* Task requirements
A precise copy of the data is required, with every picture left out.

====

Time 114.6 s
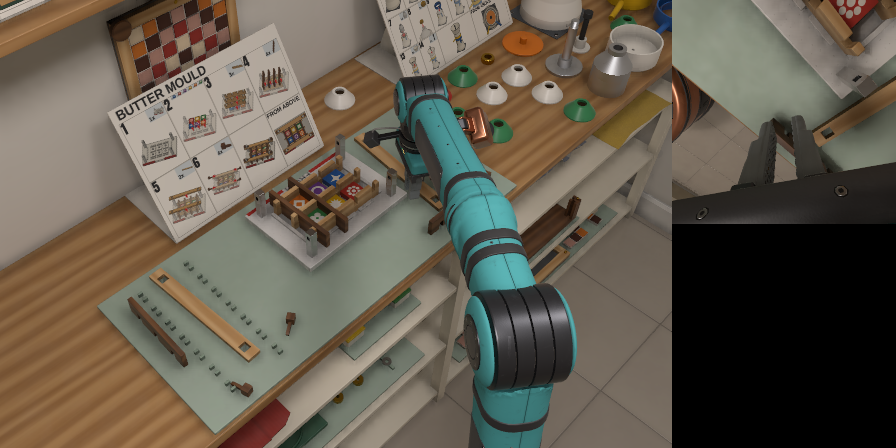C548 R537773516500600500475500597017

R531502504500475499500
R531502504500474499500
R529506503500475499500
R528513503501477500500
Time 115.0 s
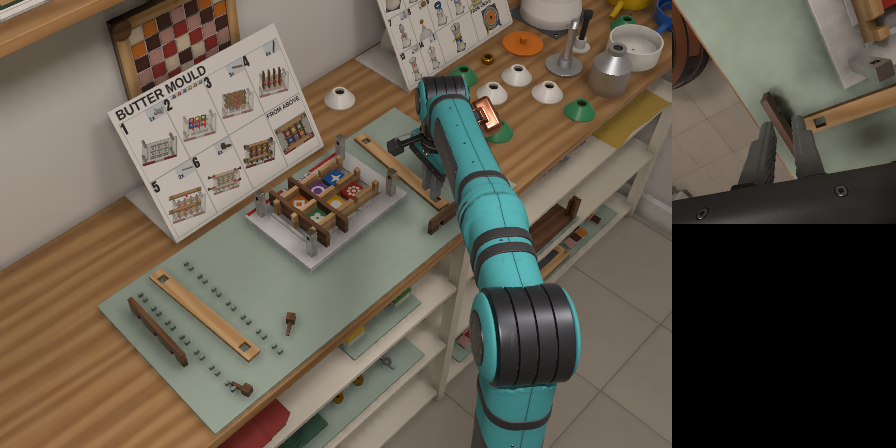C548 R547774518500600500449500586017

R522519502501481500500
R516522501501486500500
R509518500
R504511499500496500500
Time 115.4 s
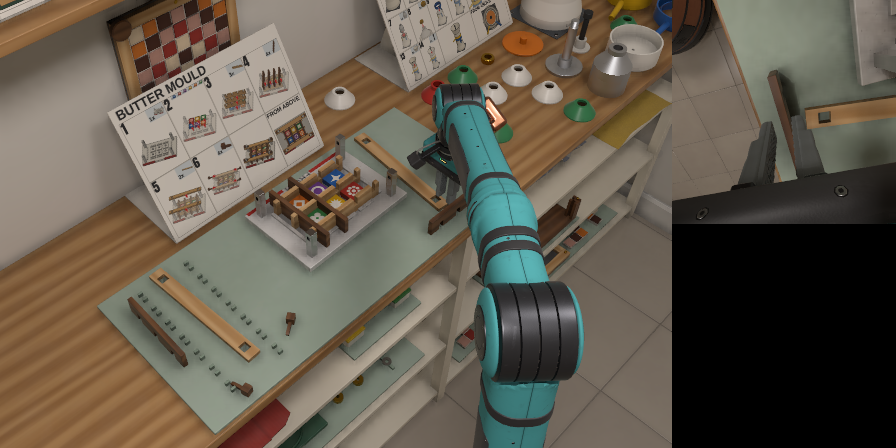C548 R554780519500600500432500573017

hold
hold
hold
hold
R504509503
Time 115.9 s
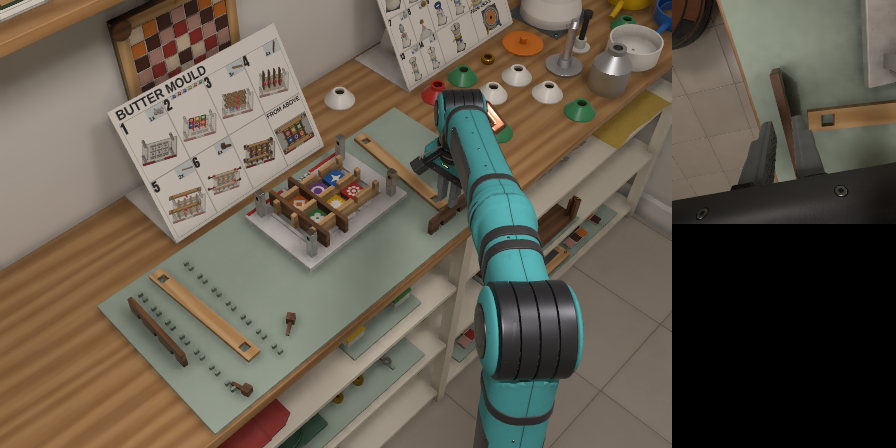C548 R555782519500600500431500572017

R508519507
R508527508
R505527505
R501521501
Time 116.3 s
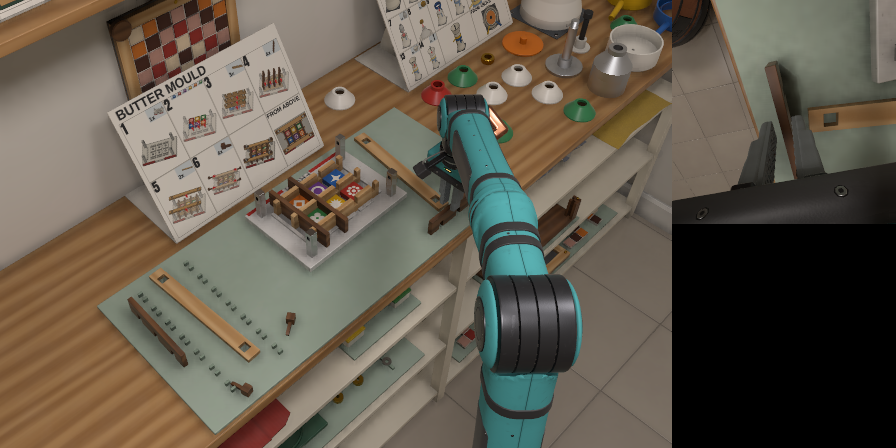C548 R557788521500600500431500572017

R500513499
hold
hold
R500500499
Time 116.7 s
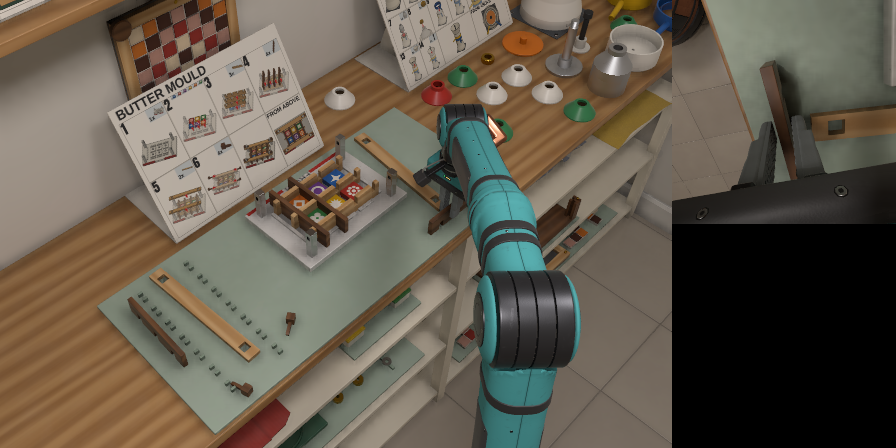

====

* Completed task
Time 114.6 s
C548 R537773516500600500475500597017

R531502504500475499500
R531502504500474499500
R529506503500475499500
R528513503501477500500
Time 115.0 s
C548 R547774518500600500449500586017

R522519502501481500500
R516522501501486500500
R509518500
R504511499500496500500
Time 115.4 s
C548 R554780519500600500432500573017

hold
hold
hold
hold
R504509503
Time 115.9 s
C548 R555782519500600500431500572017

R508519507
R508527508
R505527505
R501521501
Time 116.3 s
C548 R557788521500600500431500572017

R500513499
hold
hold
R500500499
Time 116.7 s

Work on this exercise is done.